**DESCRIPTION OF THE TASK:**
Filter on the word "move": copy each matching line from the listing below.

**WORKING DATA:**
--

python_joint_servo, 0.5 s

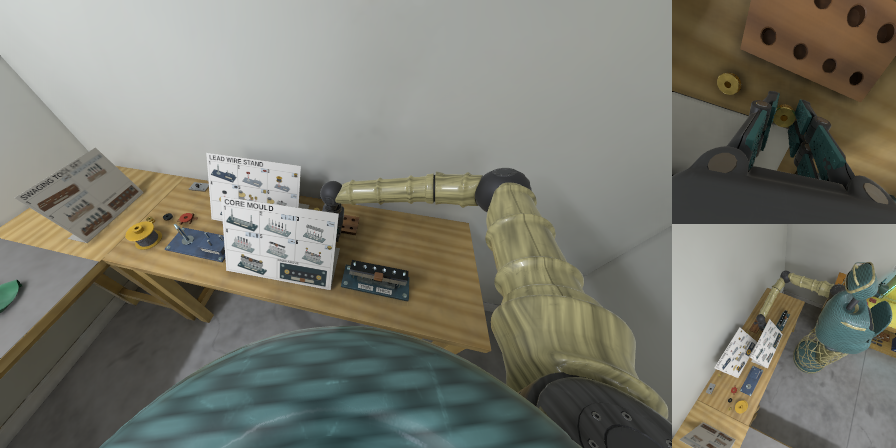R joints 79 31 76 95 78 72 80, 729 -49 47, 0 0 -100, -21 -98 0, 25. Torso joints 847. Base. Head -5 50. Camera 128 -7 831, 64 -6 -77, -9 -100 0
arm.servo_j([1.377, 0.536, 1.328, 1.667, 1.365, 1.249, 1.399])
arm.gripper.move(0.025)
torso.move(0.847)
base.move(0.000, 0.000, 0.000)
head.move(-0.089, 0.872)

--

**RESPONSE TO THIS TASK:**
arm.gripper.move(0.025)
torso.move(0.847)
base.move(0.000, 0.000, 0.000)
head.move(-0.089, 0.872)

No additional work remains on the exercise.